In light of rising gun violence, classroom fixtures — such as door locks and windows — have been upgraded to increase security.
Here are some items that educators across the country say have been installed in their schools that may seem ordinary but serve a hidden purpose.
Door window covers
The day after the Robb Elementary School shooting in Uvalde, Texas, in May 2022, first-grade teacher Melissa Parrish said her school in Los Angeles conducted a lockdown drill.
“They had us cover any windows that would be exposed in the classroom,” she said. “Then we just turned off the lights and just sat silently.”
Parrish said she did her best to both comfort her young students and be honest with them.
“A lot of them were very scared. And I didn't feel comfortable saying, ‘Well, this will never happen here’ because you just don't know,” she said. “But they’re also 7 so you want to reassure them that they’re in a safe environment.”
Across the country in Raleigh, North Carolina, fourth-grade teacher Sara Andrews said her school also conducts drills with similar protocols including covering classroom windows with paper or cloth.
“I tell my kids this is a really safe building, and we're doing these lockdown drills to keep [them] safe,” she said. “However, it's such a heavy burden to sit with 9- and 10-year-olds huddling against the wall.”
Whiteboard safe rooms
One Alabama school is test-piloting a new security feature in two classrooms – bulletproof whiteboards that turn into a safe room. These floor-to-ceiling whiteboards lie flat against the wall until the safe room needs to be deployed. Within seconds, the panels can be converted into a bulletproof room that can be locked from the inside.
The inventor, Kevin Thomas, told CNN that school safety was never a business he intended to get into.

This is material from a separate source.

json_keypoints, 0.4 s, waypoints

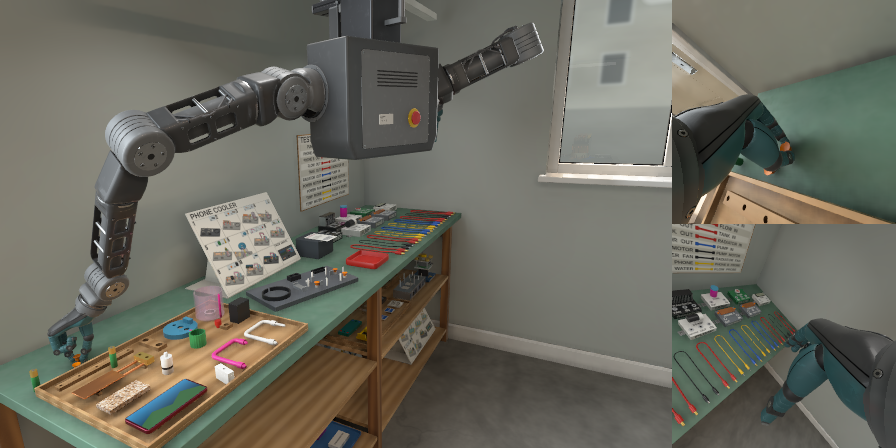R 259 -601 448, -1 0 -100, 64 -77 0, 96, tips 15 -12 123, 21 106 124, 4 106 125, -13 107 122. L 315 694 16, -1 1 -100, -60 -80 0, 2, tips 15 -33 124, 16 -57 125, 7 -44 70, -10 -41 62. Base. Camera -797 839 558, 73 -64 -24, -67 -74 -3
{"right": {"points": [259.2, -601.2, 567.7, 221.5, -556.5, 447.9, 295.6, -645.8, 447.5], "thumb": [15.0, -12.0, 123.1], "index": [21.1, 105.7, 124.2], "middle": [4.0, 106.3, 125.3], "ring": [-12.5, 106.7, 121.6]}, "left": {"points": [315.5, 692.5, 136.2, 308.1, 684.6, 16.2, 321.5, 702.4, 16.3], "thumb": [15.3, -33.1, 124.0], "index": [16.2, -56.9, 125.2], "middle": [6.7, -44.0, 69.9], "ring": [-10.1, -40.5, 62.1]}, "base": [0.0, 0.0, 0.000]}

“I can't make laws, I can't change legislation,” said Thomas, founder and CEO of KT Security Solutions. “But what I can do is build these panels, and I can have them installed in schools. And I can give [children] an opportunity to go home to their loved ones tonight.”
Bullet-resistant windows that double as emergency exits
In January 2017, a student at West Liberty-Salem High School in Ohio stepped onto campus and opened fire — shooting and seriously wounding a classmate. About 400 students evacuated through their classroom windows, West Liberty-Salem Local School District Superintendent Kraig Hissong told CNN.
“They just kicked out or broke out those windows.”
Since then, the school has undergone a number of changes to upgrade security. The high school has removed window screens and installed emergency exit windows with levers that students can access from the inside — to make it easier to make another escape if necessary.
To protect students from an active shooter trying to get inside a classroom from outside the building, the district has also installed bullet-resistant film on classroom windows.
“If somebody tries to shoot out a window [to get inside], the bullets will pass through, but they won't shatter the window,” he said. “It won't keep [the shooter] out forever, but two minutes allows the police or first responders to be able to get there.”
Bulletproof backpacks
Bulletproof backpacks, often made with polyethylene fiber — a flexible material that can provide ballistic protection when woven tightly — are becoming increasingly common. Yasir Sheikh, president of Guard Dog Security, a manufacturer of bulletproof backpacks, said sales have increased steadily over the past decade.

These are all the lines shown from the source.